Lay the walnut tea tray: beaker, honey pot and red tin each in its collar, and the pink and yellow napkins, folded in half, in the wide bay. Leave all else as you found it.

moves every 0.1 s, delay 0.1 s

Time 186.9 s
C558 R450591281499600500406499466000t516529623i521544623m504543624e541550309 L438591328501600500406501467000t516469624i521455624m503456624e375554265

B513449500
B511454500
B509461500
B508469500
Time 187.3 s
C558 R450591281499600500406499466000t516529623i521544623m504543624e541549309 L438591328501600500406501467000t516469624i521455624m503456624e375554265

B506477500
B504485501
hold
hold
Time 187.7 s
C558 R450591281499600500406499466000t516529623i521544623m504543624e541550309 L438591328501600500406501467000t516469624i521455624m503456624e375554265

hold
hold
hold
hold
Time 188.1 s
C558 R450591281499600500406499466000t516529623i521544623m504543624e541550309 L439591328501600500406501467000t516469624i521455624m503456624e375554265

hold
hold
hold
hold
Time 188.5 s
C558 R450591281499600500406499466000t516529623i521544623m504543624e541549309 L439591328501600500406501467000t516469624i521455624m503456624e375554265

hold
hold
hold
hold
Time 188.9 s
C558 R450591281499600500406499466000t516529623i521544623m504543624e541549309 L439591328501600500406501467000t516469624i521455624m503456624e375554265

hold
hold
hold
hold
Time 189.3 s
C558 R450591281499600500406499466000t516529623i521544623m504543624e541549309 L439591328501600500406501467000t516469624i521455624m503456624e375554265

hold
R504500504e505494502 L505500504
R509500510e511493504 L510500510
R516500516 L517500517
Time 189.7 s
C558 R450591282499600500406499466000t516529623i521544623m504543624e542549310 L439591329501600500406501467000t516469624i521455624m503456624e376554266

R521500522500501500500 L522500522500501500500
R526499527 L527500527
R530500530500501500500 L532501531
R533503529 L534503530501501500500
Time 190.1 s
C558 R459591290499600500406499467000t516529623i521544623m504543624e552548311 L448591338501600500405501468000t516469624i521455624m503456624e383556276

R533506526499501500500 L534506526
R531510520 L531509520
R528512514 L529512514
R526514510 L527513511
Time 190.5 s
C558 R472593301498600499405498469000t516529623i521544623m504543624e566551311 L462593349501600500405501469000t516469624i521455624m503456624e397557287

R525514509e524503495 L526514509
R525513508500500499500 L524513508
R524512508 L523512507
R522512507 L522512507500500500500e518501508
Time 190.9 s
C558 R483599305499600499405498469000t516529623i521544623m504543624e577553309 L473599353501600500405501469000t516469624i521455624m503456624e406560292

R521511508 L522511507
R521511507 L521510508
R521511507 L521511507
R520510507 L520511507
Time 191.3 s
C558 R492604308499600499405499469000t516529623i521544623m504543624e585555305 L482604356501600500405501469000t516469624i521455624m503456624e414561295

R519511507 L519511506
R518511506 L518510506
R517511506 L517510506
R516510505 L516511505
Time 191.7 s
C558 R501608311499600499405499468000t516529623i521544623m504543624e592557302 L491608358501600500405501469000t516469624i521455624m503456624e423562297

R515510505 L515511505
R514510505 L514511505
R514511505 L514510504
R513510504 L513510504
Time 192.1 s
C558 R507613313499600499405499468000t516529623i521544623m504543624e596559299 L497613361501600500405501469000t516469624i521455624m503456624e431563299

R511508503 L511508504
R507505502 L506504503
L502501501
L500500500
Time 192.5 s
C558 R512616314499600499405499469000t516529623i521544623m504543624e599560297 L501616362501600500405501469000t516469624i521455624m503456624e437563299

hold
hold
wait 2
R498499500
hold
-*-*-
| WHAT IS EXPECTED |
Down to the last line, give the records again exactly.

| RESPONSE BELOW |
Lay the walnut tea tray: beaker, honey pot and red tin each in its collar, and the pink and yellow napkins, folded in half, in the wide bay. Leave all else as you found it.

moves every 0.1 s, delay 0.1 s

Time 186.9 s
C558 R450591281499600500406499466000t516529623i521544623m504543624e541550309 L438591328501600500406501467000t516469624i521455624m503456624e375554265

B513449500
B511454500
B509461500
B508469500
Time 187.3 s
C558 R450591281499600500406499466000t516529623i521544623m504543624e541549309 L438591328501600500406501467000t516469624i521455624m503456624e375554265

B506477500
B504485501
hold
hold
Time 187.7 s
C558 R450591281499600500406499466000t516529623i521544623m504543624e541550309 L438591328501600500406501467000t516469624i521455624m503456624e375554265

hold
hold
hold
hold
Time 188.1 s
C558 R450591281499600500406499466000t516529623i521544623m504543624e541550309 L439591328501600500406501467000t516469624i521455624m503456624e375554265

hold
hold
hold
hold
Time 188.5 s
C558 R450591281499600500406499466000t516529623i521544623m504543624e541549309 L439591328501600500406501467000t516469624i521455624m503456624e375554265

hold
hold
hold
hold
Time 188.9 s
C558 R450591281499600500406499466000t516529623i521544623m504543624e541549309 L439591328501600500406501467000t516469624i521455624m503456624e375554265

hold
hold
hold
hold
Time 189.3 s
C558 R450591281499600500406499466000t516529623i521544623m504543624e541549309 L439591328501600500406501467000t516469624i521455624m503456624e375554265

hold
R504500504e505494502 L505500504
R509500510e511493504 L510500510
R516500516 L517500517
Time 189.7 s
C558 R450591282499600500406499466000t516529623i521544623m504543624e542549310 L439591329501600500406501467000t516469624i521455624m503456624e376554266

R521500522500501500500 L522500522500501500500
R526499527 L527500527
R530500530500501500500 L532501531
R533503529 L534503530501501500500
Time 190.1 s
C558 R459591290499600500406499467000t516529623i521544623m504543624e552548311 L448591338501600500405501468000t516469624i521455624m503456624e383556276

R533506526499501500500 L534506526
R531510520 L531509520
R528512514 L529512514
R526514510 L527513511
Time 190.5 s
C558 R472593301498600499405498469000t516529623i521544623m504543624e566551311 L462593349501600500405501469000t516469624i521455624m503456624e397557287

R525514509e524503495 L526514509
R525513508500500499500 L524513508
R524512508 L523512507
R522512507 L522512507500500500500e518501508
Time 190.9 s
C558 R483599305499600499405498469000t516529623i521544623m504543624e577553309 L473599353501600500405501469000t516469624i521455624m503456624e406560292

R521511508 L522511507
R521511507 L521510508
R521511507 L521511507
R520510507 L520511507
Time 191.3 s
C558 R492604308499600499405499469000t516529623i521544623m504543624e585555305 L482604356501600500405501469000t516469624i521455624m503456624e414561295

R519511507 L519511506
R518511506 L518510506
R517511506 L517510506
R516510505 L516511505
Time 191.7 s
C558 R501608311499600499405499468000t516529623i521544623m504543624e592557302 L491608358501600500405501469000t516469624i521455624m503456624e423562297

R515510505 L515511505
R514510505 L514511505
R514511505 L514510504
R513510504 L513510504
Time 192.1 s
C558 R507613313499600499405499468000t516529623i521544623m504543624e596559299 L497613361501600500405501469000t516469624i521455624m503456624e431563299

R511508503 L511508504
R507505502 L506504503
L502501501
L500500500
Time 192.5 s
C558 R512616314499600499405499469000t516529623i521544623m504543624e599560297 L501616362501600500405501469000t516469624i521455624m503456624e437563299

hold
hold
wait 2
R498499500
hold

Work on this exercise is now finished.